L’intervento legislativo del Senato californiano si inquadra nei numerosi tentativi in atto di sanzionare ogni pretesa “discriminazione” – non solo sul piano delle pari opportunità scolastiche, lavorative e sociali, ma anche a livello culturale, familiare ed educativo – nei confronti di alcune opzioni di gender. In Italia, il dibattito è divenuto incandescente in occasione del percorso parlamentare del disegno di legge sull’omofobia. Riconoscere una differenza radicale, ontologica che realmente esiste sin dall’origine nell’essere uomo-donna (se non si vuole ricorrere al racconto biblico della creazione, la stessa storia dell’evoluzione animale e dell’uomo lo testimonia inequivocabilmente) non significa “discriminare” una manifestazione dell’essere sessuato rispetto all’altra, ma salvaguardare e valorizzare una differenza anzitutto affermando e tutelando il fatto che essa esiste, non può essere cancellata.

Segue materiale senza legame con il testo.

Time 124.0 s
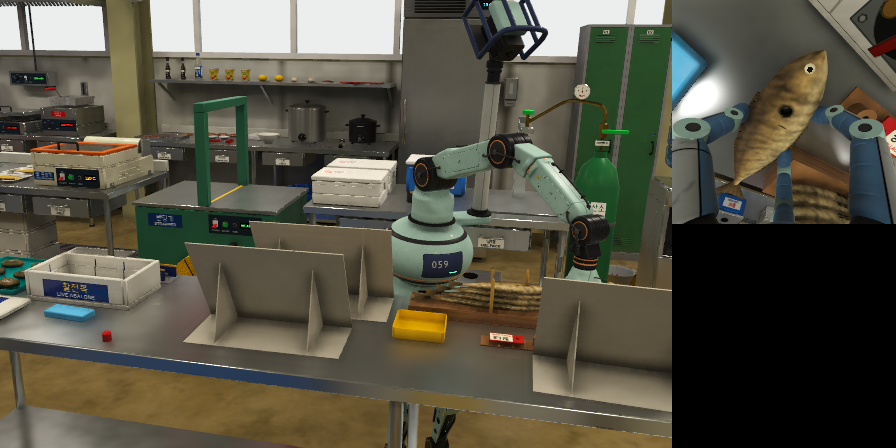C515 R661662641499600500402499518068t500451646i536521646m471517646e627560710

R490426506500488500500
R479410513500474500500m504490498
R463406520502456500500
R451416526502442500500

Definire “discriminazione” l’affermazione di una differenza reale è un falso egualitarismo che non fa fiorire l’accoglienza e la valorizzazione dei diversi nella società (la diversità è un valore da salvaguardare in un’autentica democrazia), ma apre la strada a pericolose derive totalitarie, figlie di ideologie cieche e violente. Una società in cui non esistono più volti, ma tutto è indistinto, omologato, intercambiabile e interfunzionale, non è una società dal volto umano. La vera emergenza non è l’omofobia, ma l’eterofobia, la paura che qualunque diversità minacci l’uguaglianza dei cittadini. Al contrario, la grande sfida – che dobbiamo raccogliere – è quella dell’uomo reale, nel quale l’unità e la dignità della persona non può essere separata dalla differenza dell’essere uomo-donna, nel quale si rispecchia lo splendore dell’immagine di Sé con cui Dio ha voluto crearci.